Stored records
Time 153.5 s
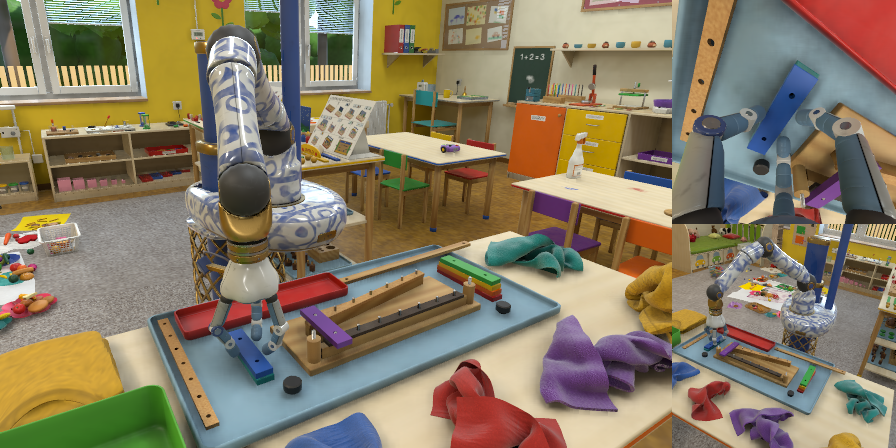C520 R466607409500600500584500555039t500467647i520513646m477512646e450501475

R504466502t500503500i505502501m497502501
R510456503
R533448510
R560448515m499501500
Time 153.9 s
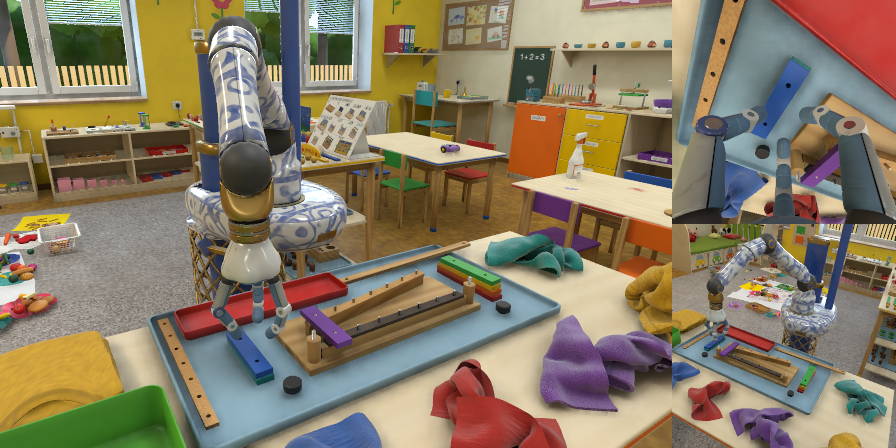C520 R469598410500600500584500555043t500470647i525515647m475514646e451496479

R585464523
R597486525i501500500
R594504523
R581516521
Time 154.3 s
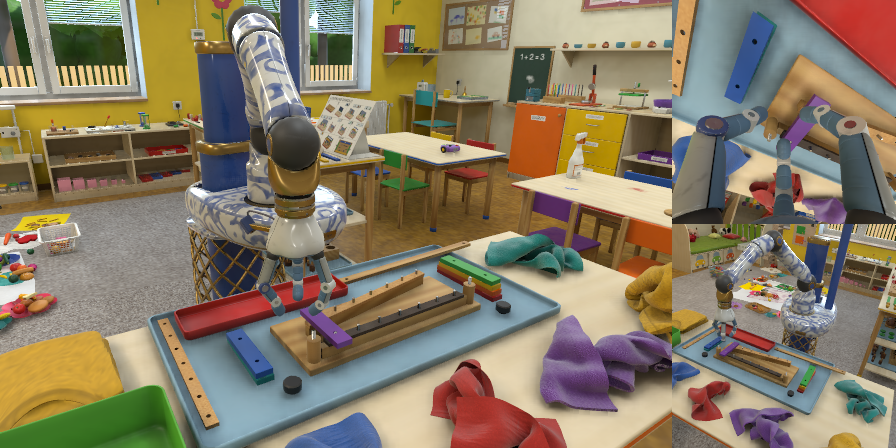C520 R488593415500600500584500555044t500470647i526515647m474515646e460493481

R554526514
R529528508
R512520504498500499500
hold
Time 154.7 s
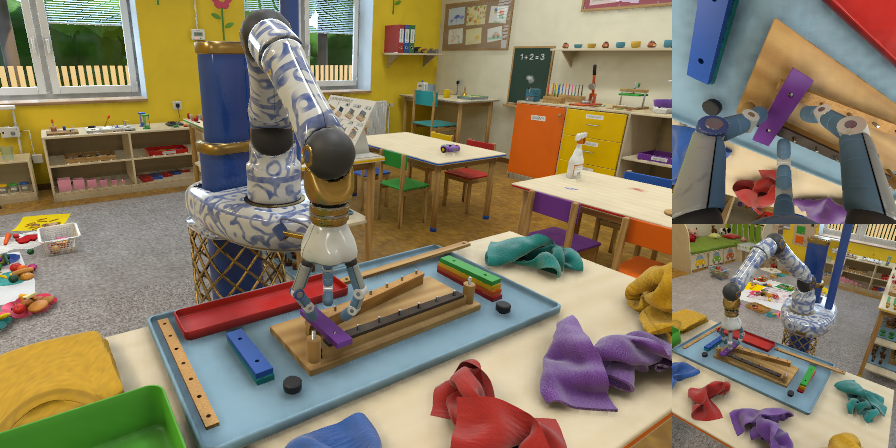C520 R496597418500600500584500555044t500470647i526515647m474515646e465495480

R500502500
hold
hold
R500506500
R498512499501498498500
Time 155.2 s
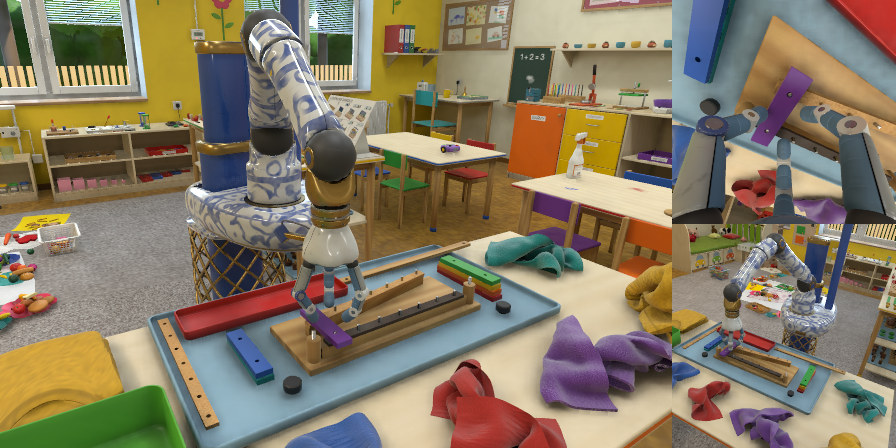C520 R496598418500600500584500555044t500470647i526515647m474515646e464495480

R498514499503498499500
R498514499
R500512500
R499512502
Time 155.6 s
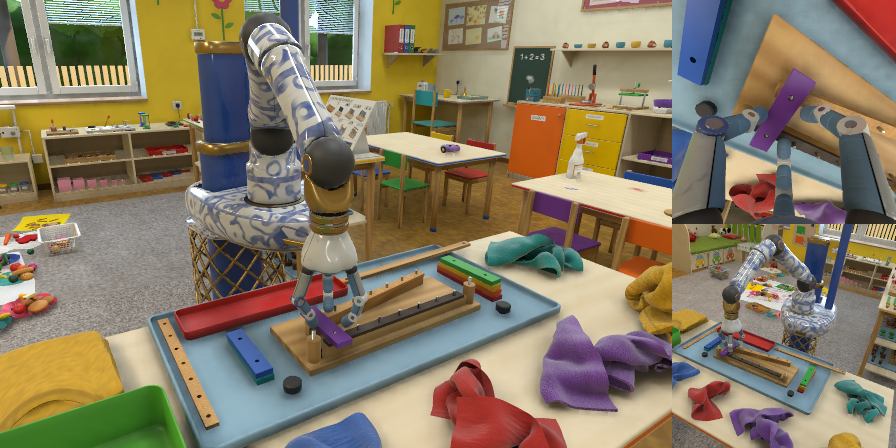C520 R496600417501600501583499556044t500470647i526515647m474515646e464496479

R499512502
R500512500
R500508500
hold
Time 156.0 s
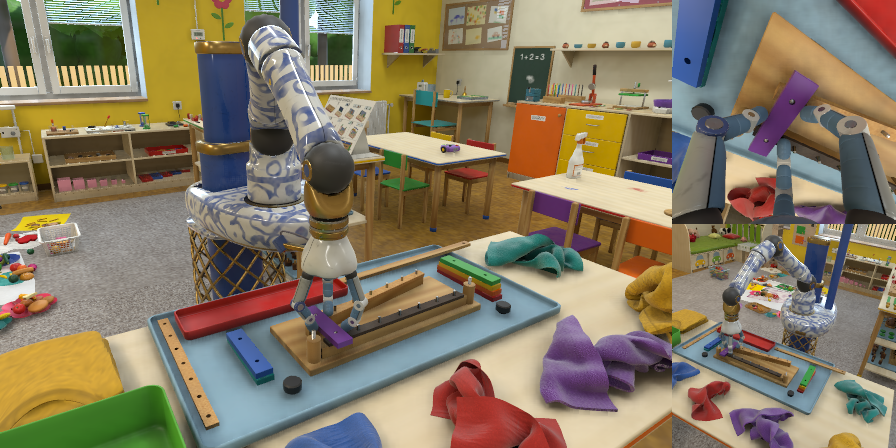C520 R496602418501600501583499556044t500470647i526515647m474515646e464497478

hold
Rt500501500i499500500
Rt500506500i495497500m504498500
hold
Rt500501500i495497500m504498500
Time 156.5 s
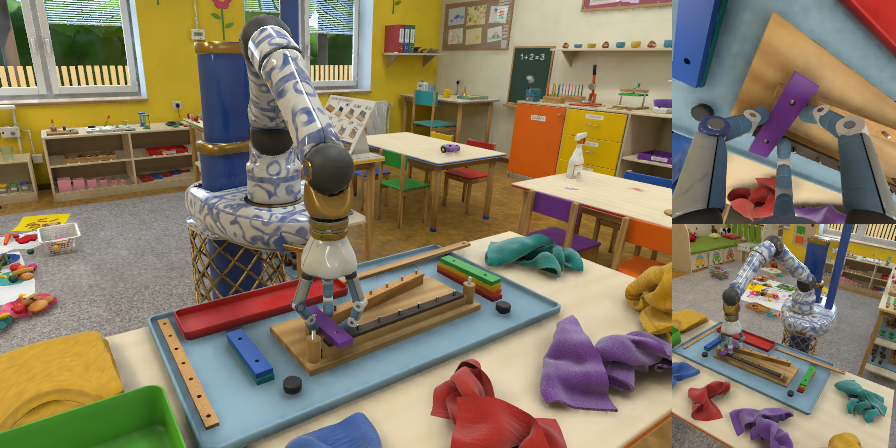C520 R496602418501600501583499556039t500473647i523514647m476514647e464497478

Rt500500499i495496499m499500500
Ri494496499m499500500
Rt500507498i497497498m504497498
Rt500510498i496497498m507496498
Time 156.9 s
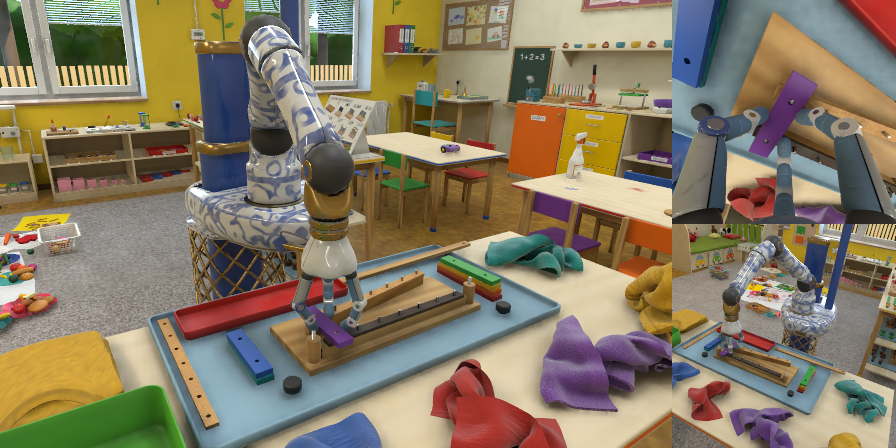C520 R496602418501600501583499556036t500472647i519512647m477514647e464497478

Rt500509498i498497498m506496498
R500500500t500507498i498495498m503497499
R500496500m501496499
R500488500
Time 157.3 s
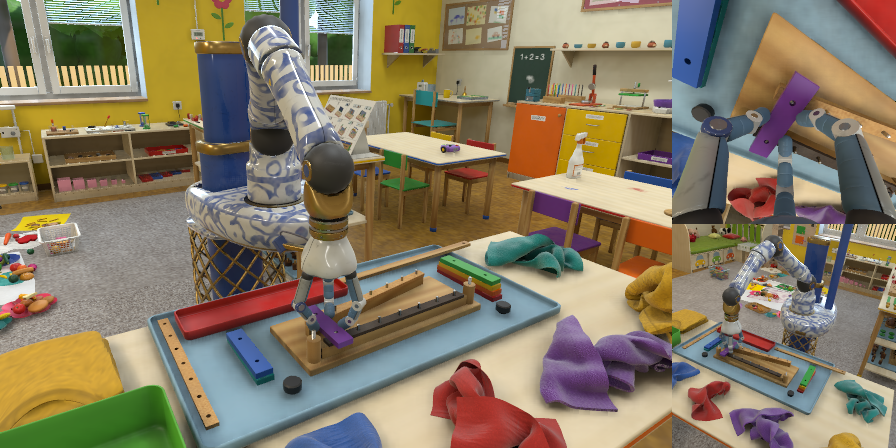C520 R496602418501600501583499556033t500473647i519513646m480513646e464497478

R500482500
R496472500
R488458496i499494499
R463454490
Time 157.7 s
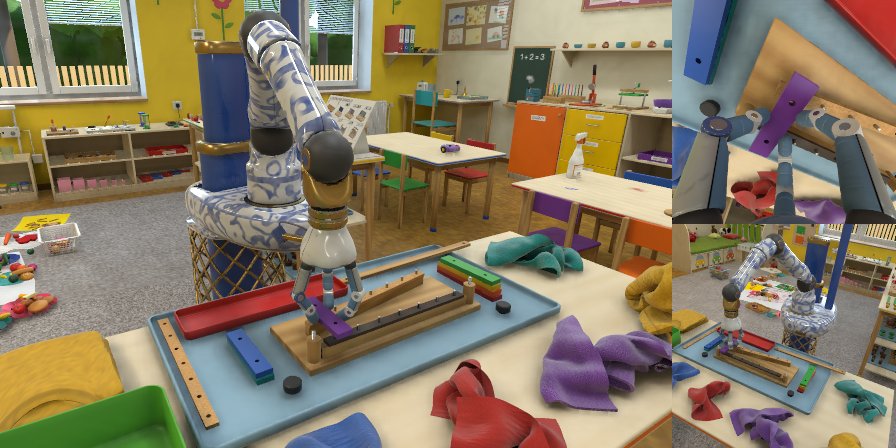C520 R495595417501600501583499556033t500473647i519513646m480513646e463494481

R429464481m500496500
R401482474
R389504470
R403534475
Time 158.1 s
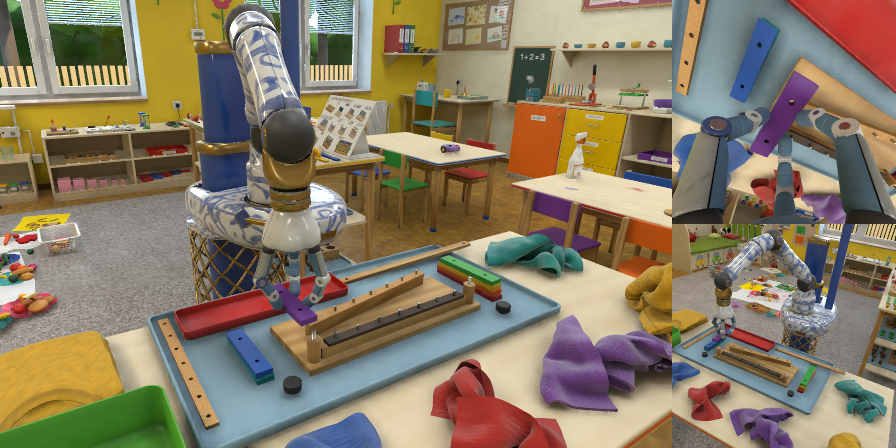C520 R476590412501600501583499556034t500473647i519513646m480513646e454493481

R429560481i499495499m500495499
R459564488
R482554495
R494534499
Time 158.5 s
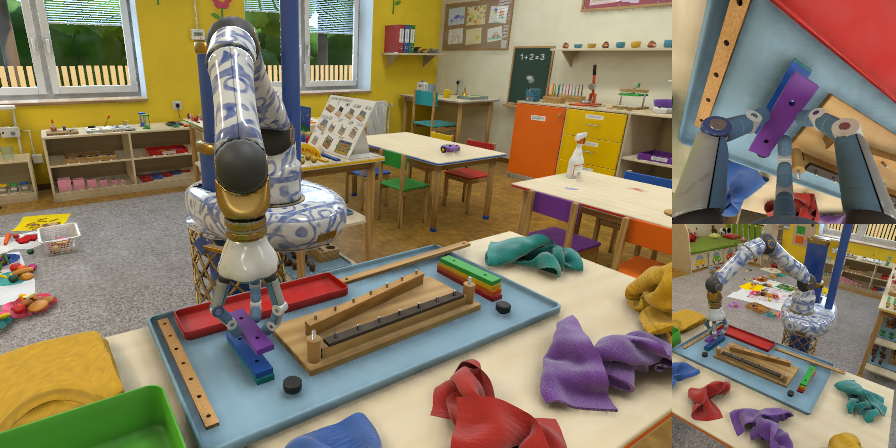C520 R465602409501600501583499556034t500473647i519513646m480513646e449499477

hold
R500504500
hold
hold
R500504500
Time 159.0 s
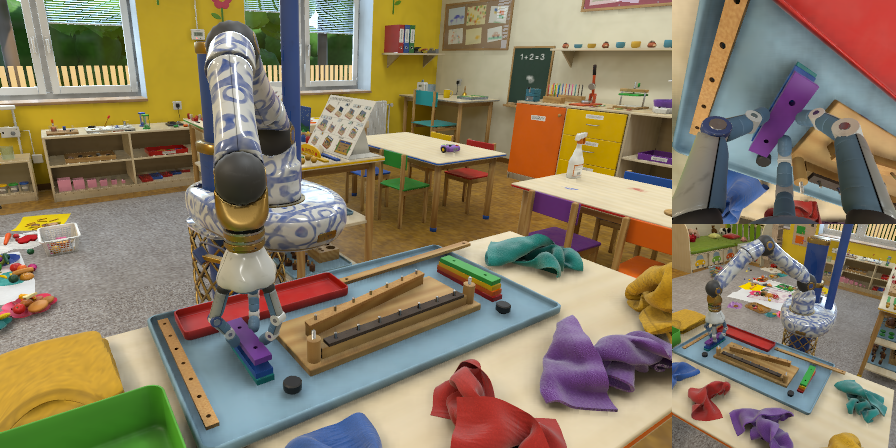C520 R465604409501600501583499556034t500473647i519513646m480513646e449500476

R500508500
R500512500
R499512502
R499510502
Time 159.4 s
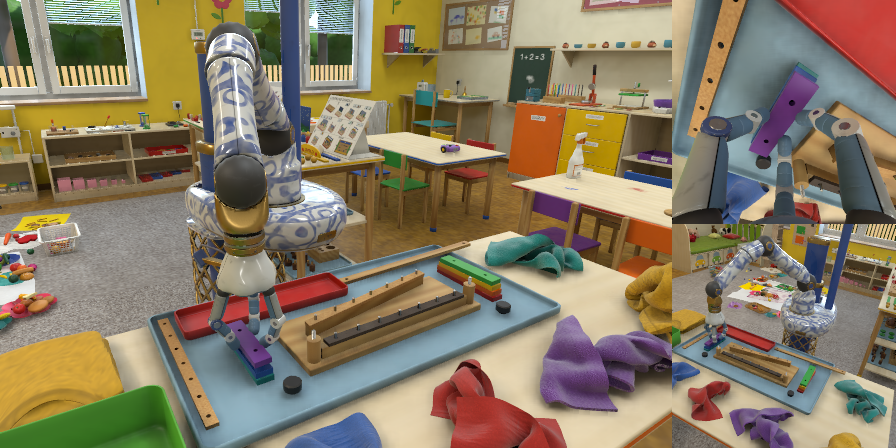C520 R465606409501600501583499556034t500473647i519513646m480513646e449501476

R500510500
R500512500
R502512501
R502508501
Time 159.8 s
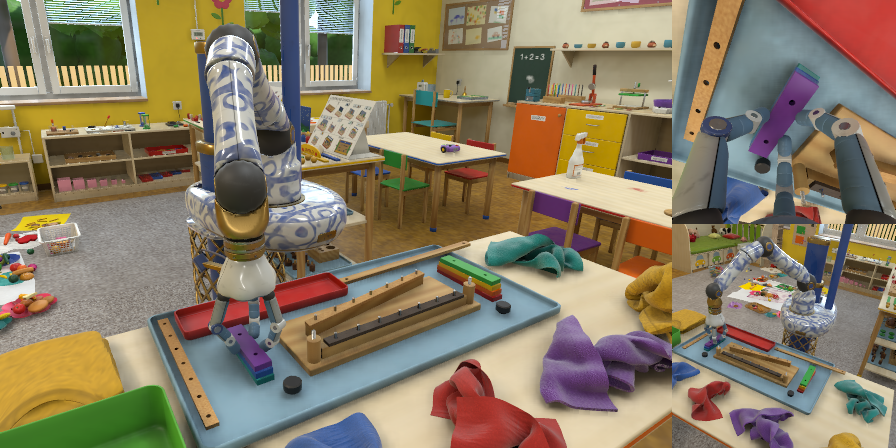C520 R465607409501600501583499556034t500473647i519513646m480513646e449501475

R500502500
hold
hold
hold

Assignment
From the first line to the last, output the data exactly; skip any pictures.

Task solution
Time 153.5 s
C520 R466607409500600500584500555039t500467647i520513646m477512646e450501475

R504466502t500503500i505502501m497502501
R510456503
R533448510
R560448515m499501500
Time 153.9 s
C520 R469598410500600500584500555043t500470647i525515647m475514646e451496479

R585464523
R597486525i501500500
R594504523
R581516521
Time 154.3 s
C520 R488593415500600500584500555044t500470647i526515647m474515646e460493481

R554526514
R529528508
R512520504498500499500
hold
Time 154.7 s
C520 R496597418500600500584500555044t500470647i526515647m474515646e465495480

R500502500
hold
hold
R500506500
R498512499501498498500
Time 155.2 s
C520 R496598418500600500584500555044t500470647i526515647m474515646e464495480

R498514499503498499500
R498514499
R500512500
R499512502
Time 155.6 s
C520 R496600417501600501583499556044t500470647i526515647m474515646e464496479

R499512502
R500512500
R500508500
hold
Time 156.0 s
C520 R496602418501600501583499556044t500470647i526515647m474515646e464497478

hold
Rt500501500i499500500
Rt500506500i495497500m504498500
hold
Rt500501500i495497500m504498500
Time 156.5 s
C520 R496602418501600501583499556039t500473647i523514647m476514647e464497478

Rt500500499i495496499m499500500
Ri494496499m499500500
Rt500507498i497497498m504497498
Rt500510498i496497498m507496498
Time 156.9 s
C520 R496602418501600501583499556036t500472647i519512647m477514647e464497478

Rt500509498i498497498m506496498
R500500500t500507498i498495498m503497499
R500496500m501496499
R500488500
Time 157.3 s
C520 R496602418501600501583499556033t500473647i519513646m480513646e464497478

R500482500
R496472500
R488458496i499494499
R463454490
Time 157.7 s
C520 R495595417501600501583499556033t500473647i519513646m480513646e463494481

R429464481m500496500
R401482474
R389504470
R403534475
Time 158.1 s
C520 R476590412501600501583499556034t500473647i519513646m480513646e454493481

R429560481i499495499m500495499
R459564488
R482554495
R494534499
Time 158.5 s
C520 R465602409501600501583499556034t500473647i519513646m480513646e449499477

hold
R500504500
hold
hold
R500504500
Time 159.0 s
C520 R465604409501600501583499556034t500473647i519513646m480513646e449500476

R500508500
R500512500
R499512502
R499510502
Time 159.4 s
C520 R465606409501600501583499556034t500473647i519513646m480513646e449501476

R500510500
R500512500
R502512501
R502508501
Time 159.8 s
C520 R465607409501600501583499556034t500473647i519513646m480513646e449501475

R500502500
hold
hold
hold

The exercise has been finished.